Last December, Daly helped set up a new Seanad committee which would be dedicated to examining the draft statutory instruments that would eventually turn EU legislation into Irish law.
Daly told colleagues at a meeting of the committee on Tuesday morning that, despite the fact a number of EU directives are due to be turned into Irish law within the next six months, none have been sent to him.
He read out an extract from a letter from Micheál Martin to the committee, where the Taoiseach said the Government was “committed” to the work of the committee, including sending it draft statutory instruments and other important information “at least six months in advance of transposition deadlines”.
“I regret to inform the committee that we did not receive a single draft EU law that was added to by any Government department. Now, the fact that they will meet EU deadlines but not meet decisions of the Irish Government, the Irish Cabinet and the Taoiseach, is somewhat disturbing in terms of the democratic oversight that this committee has a mandate for,” Daly said.
“Irish citizens are entitled to see the laws that are being made on their behalf, to question those laws.

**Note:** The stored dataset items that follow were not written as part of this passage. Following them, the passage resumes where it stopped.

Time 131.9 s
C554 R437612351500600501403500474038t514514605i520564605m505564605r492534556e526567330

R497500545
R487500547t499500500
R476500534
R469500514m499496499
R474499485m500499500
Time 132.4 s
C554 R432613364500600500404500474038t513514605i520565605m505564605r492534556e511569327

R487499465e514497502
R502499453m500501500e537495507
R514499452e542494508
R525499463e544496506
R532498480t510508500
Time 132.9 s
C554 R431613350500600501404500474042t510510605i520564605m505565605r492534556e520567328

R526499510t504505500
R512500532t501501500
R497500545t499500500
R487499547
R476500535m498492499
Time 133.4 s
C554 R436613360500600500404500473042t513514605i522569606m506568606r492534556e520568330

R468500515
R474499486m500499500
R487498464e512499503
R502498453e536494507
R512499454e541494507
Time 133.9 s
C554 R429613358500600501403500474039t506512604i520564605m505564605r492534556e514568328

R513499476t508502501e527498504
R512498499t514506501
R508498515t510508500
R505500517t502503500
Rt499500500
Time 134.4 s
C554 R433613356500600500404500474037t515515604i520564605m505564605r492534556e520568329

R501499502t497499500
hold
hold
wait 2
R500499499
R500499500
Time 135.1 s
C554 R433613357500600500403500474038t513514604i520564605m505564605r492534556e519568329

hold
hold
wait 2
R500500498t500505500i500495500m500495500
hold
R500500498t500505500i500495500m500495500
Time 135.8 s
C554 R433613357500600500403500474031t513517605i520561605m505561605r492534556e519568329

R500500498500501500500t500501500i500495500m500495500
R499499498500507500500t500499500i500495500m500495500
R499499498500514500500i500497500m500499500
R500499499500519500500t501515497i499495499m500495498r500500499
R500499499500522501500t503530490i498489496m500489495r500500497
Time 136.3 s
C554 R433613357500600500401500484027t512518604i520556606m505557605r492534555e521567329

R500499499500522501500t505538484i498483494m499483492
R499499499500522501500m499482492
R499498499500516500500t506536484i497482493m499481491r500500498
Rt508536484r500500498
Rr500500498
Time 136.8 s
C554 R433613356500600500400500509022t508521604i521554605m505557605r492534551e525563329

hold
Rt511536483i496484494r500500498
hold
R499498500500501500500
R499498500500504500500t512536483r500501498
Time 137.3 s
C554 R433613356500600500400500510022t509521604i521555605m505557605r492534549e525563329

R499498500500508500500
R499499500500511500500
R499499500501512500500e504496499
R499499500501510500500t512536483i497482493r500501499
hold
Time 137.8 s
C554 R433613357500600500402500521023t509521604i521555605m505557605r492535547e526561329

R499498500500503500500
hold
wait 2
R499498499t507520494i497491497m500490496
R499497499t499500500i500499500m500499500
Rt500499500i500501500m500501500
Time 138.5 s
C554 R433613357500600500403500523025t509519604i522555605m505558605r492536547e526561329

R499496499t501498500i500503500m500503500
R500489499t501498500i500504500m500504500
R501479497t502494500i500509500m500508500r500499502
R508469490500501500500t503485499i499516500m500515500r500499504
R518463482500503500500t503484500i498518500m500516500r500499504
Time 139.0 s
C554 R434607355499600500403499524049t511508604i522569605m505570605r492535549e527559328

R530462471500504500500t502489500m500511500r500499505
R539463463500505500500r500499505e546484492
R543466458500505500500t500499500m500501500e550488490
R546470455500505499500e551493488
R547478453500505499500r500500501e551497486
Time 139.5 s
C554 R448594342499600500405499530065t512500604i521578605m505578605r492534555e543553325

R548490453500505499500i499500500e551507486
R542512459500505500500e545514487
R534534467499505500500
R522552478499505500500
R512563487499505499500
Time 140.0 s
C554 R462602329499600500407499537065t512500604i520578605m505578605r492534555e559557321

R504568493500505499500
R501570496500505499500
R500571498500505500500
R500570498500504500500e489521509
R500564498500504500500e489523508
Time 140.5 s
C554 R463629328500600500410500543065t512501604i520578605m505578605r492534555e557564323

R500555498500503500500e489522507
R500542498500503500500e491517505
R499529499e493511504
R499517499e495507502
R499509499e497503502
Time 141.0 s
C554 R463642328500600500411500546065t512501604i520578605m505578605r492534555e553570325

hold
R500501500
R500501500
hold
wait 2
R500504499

And the practice whereby they are put in front of Ministers’ desks with weeks to go to the deadline has resulted in Irish taxpayers, first of all, paying fines in some instances because of the late enactment of those laws.”
He said it was equally as bad that the public, Senators and TDs are not allowed to see the laws before they are enacted on their behalf.
Daly said that in an average year, the Oireachtas will pass “about 50” pieces of legislation, while there could be as many as 200 pieces of EU legislation that are signed into law.
“Now, if you were in a country where you said the members of parliament are only allowed to see 20 per cent of the laws, you would question whether or not that was democracy in action.”
He said the committee will meet within the next two weeks, “given the seriousness of the fact that we have been stopped from doing our work”, and will also write to the Taoiseach, the Attorney General and relevant Ministers whose departments failed to share draft legislation with the committee.
Minister of State for European Affairs Thomas Byrne told the committee that the European Commission has “the sole right of proposing an EU law” but before those laws come into effect they “have to be passed by the member states and by the European Parliament. So there’s a full discussion on those laws that goes on among the member states.”